It says the new mechanism is necessary, accusing Hamas of siphoning off large amounts of aid. The UN denies that significant diversion takes place, reports the AP.
The GHF works with armed contractors, which is says is needed to distribute food safely. Aid groups have accused the foundation of militarising aid.
Palestinians in the Gaza Strip blocked and offloaded dozens of food trucks, the UN World Food Programme (WFP) said on Saturday, as desperation mounts after Israel’s monthslong blockade and airstrikes while talks of a ceasefire inch forward.
According to the Associated Press (AP), the WFP said that 77 trucks carrying aid, mostly flour, were stopped by hungry people who took the food before the trucks were able to reach their destination.
A nearly three-month Israeli blockade on Gaza has pushed the population to the brink of famine. While the pressure slightly eased in recent days as Israel allowed some aid to enter, organisations say there still is not nearly enough food getting in.
The WFP said the fear of starvation in Gaza is high despite the food aid that is entering now. “We need to flood communities with food for the next few days to calm anxieties and rebuild the trust with communities that more food is coming,” the agency said in a statement.
A witness in the southern city of Khan Younis told the AP that the UN convoy was stopped at a makeshift roadblock and offloaded by desperate civilians in their thousands. Most people carried bags of flour on their backs or heads. He said at one point a forklift was used to offload pallets from the stranded trucks.
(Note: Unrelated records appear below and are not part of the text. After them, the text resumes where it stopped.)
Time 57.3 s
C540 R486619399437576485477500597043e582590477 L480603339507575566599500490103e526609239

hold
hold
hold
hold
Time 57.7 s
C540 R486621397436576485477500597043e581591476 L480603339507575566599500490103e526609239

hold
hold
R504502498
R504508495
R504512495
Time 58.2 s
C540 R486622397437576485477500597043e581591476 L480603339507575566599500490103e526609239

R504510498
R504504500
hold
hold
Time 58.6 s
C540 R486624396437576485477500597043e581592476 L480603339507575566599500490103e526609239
The witness spoke to the AP on condition of anonymity because of fear of reprisal.
The UN said earlier this month that Israeli authorities have forced them to use unsecured routes within areas controlled by the Israeli military in the eastern areas of Rafah and Khan Younis, where armed gangs are active and trucks were stopped.
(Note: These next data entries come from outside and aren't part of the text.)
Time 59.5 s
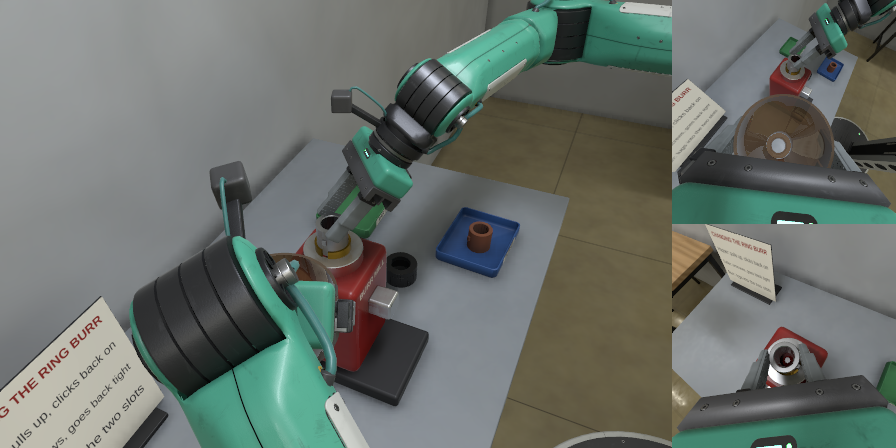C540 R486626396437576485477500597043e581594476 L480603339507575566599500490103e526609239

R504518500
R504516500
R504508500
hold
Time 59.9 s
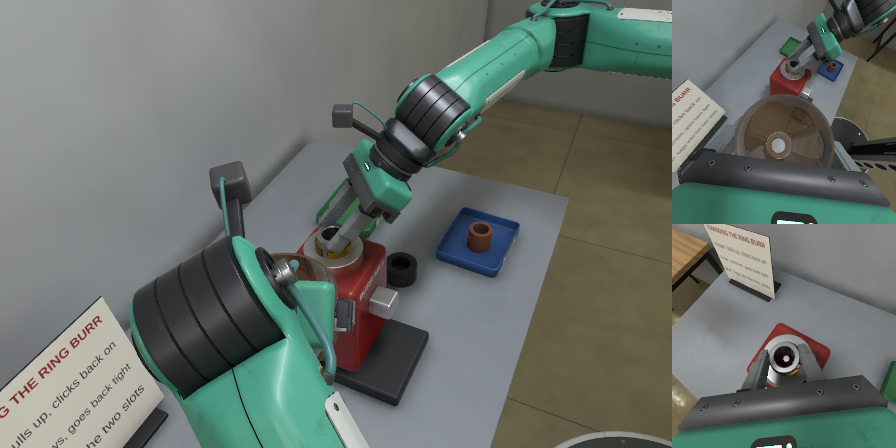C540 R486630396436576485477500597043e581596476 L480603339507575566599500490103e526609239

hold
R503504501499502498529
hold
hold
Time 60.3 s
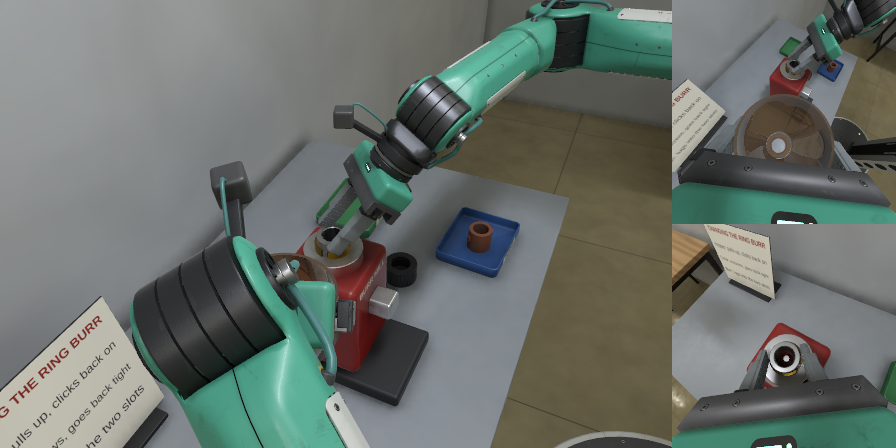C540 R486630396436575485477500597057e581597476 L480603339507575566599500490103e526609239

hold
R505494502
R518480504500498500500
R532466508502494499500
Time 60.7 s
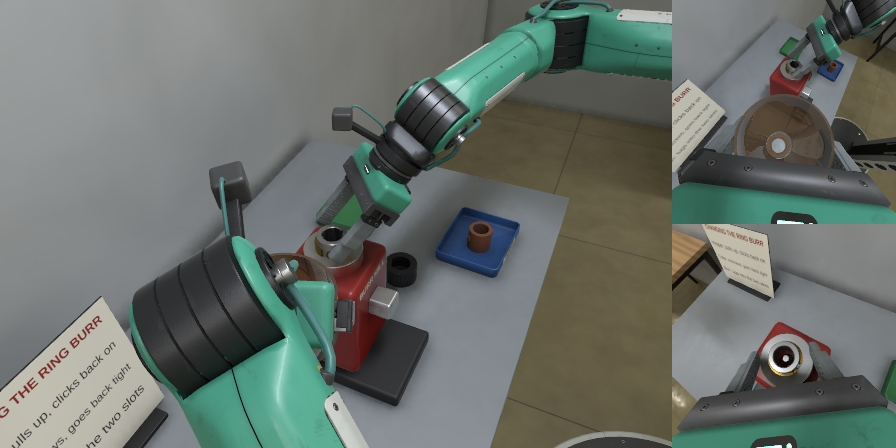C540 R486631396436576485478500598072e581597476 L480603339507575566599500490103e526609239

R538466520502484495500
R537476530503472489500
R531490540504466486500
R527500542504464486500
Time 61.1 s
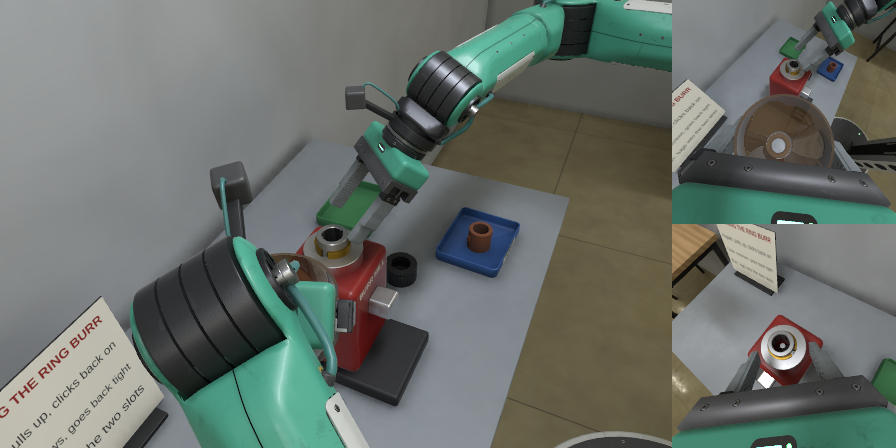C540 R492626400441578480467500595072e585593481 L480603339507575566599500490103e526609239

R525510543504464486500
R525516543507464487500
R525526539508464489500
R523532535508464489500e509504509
The AP said that Israel’s military did not immediately respond to comment.
Israel is setting a dangerous precedent for international human rights law violations in Gaza that is making the whole world more dangerous, Norway’s international development minister has warned.
Norway has played a historical role in the region, including by facilitating the Oslo peace accords between Israel and the Palestinians that led to a celebrated breakthrough deal in 1993. Last year it recognised the Palestinian state, one of a minority of European countries to do so.
“For the last one and a half years we have seen very low respect for international law in the war in Gaza and in recent months it is worse than ever before,” Åsmund Aukrust said. “So for the Norwegian government it is very important to protest against this, to condemn this very clear violation.”
In addition to contributing to the worsening humanitarian catastrophe in Gaza, he said Israel’s actions posed a global threat to other and future conflicts.
“We are very concerned that there will be a new international standard where food is used as a weapon, where the UN is denied entrance to the war and conflict zone, and other NGOs are denied entrance,” he said. “And Israel is building up something they call Gaza Humanitarian Foundation (GHF), which is to militarise humanitarian aid.”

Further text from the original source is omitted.